Feldmann não ingressou na política como consequência de sua passagem pelo seminário. A intenção era ser padre, conforme desejo de seus pais. Cursou o último ano do ensino fundamental e o ensino médio no seminário e começou a cursar Filosofia na UCS. Desistiu do seminário e passou a cursar Jornalismo. A primeira vez que disputou uma eleição foi em 2012.
- Os seminaristas vinham da colônia, não tinham condições de estudo, pois tinham que trabalhar na roça. Hoje é totalmente diferente - conta o vice-prefeito.
O vereador Rodrigo Beltrão (PT), 35, foi presidente do DCE de 1998 a 1999. Seu vice era o hoje deputado estadual Vinicius Ribeiro (PDT). A composição da chapa se deu justamente por acertos políticos - Luiz Inácio Lula da Silva (PT) e Leonel Brizola (PDT) estavam juntos na chapa presidencial.
O vereador diz que havia apenas a UCS com ensino superior, por isso a universidade era um local de eferverscência política, de centralização do debate, e o DCE tinha uma envergadura de protagonismo político na cidade.
- Qualquer movimento, principalmente o estudantil, é um grande aprendizado, uma escola para a política. Mas se perdeu a cultura do movimento estudantil, hoje estão mais preocupados em cumprir sua carga horária, não buscam uma organização de grupo. A cultura de movimento estudantil esfriou.
A visão do seminário
Reitor do Seminário Nossa Senhora Aparecida há cinco anos e vice por outros dois, padre Edmundo Marcon faz uma ressalva sobre o papel da instituição católica. Diz que o seminário não é porta de entrada para a política e, sim, para que, a partir do ensino médio, façam uma caminhada de discernimento vocacional com valores cristãos e católicos.
- Com isso, vão discernindo sua vocação e tomando o caminho, que pode ser político. Boa parte são professores da universidade, médicos, advogados...

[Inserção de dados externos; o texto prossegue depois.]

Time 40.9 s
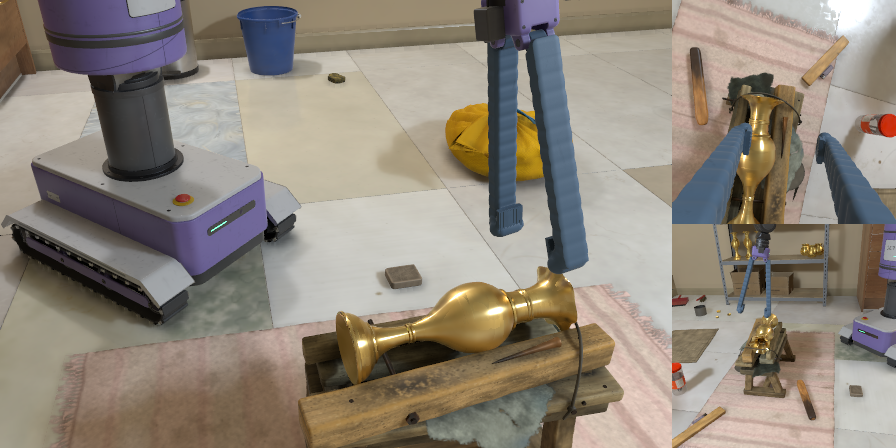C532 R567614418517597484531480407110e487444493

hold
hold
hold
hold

Ele diz que há algumas décadas, o seminário era uma oportunidade de estudo, mas hoje a realidade é outra com a educação no interior sendo mais favorecida.

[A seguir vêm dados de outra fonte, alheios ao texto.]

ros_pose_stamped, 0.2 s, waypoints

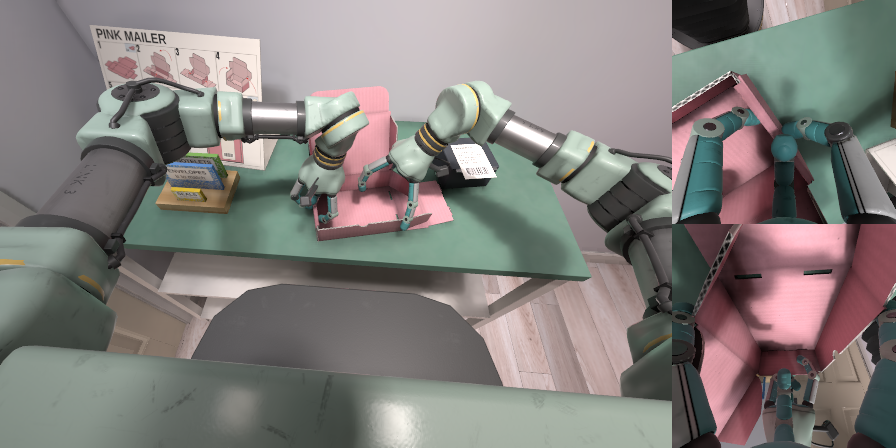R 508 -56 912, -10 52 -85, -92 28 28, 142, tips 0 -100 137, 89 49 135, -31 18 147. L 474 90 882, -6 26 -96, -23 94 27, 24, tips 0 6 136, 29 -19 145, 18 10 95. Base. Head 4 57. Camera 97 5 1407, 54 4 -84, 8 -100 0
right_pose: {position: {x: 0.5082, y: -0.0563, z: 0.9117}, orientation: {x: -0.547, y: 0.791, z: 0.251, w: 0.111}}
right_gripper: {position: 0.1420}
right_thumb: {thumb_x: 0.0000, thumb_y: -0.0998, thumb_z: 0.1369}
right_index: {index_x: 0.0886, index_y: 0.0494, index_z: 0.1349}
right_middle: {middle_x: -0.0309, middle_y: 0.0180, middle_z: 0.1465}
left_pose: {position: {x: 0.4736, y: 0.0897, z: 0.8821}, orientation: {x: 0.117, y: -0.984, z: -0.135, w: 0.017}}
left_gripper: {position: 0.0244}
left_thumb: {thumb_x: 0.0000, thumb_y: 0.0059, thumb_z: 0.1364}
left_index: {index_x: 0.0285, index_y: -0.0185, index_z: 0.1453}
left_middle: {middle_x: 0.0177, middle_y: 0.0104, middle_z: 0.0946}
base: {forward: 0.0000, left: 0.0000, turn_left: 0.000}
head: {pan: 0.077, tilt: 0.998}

- As pessoas deixam o seminário por não ser sua vocação sacerdotal e seguem seu caminho. O seminário forma para uma vida pública para enfrentar o diálogo com a sociedade - reforça o reitor.
A visão do DCE
O DCE da UCS não é mais comandado por um presidente e vice, mas por três coordenadores gerais desde o 4º Congresso de Estudantes, de 2011. Andressa Marques, 18 anos, uma das coordenadoras, não vê a militância no diretório com o objetivo de pleitear um cargo político futuro. Uma possível eleição é vista como uma consequência.
Andressa é filiada ao PCdoB e preside a União da Juventude Socialista, mas diz que não pretende ingressar na vida pública. Afirma que esta não é a realidade da gestão que integra à frente do diretório. Ser do DCE e entrar na vida pública, entende ela, deve-se ao fato de o estudante se tornar uma referência.
Outro coordenador, Eduardo Julianote, 29, é filiado ao PDT, presidente do Conselho Municipal da Juventude, diretor da Juventude da União das Associações de Bairros (UAB) e coordenador da Juventude da igreja Sara Nossa Terra. Mesmo com tantas funções e, inevitável projeção, ele garante que não está no DCE para concorrer a cargo público.
- Já vi pessoas (do DCE) que fizeram carreira política. O cargo de presidente dá um destaque maior. Mas no DCE representamos a entidade. Sou de bastidores, não pretendo concorrer.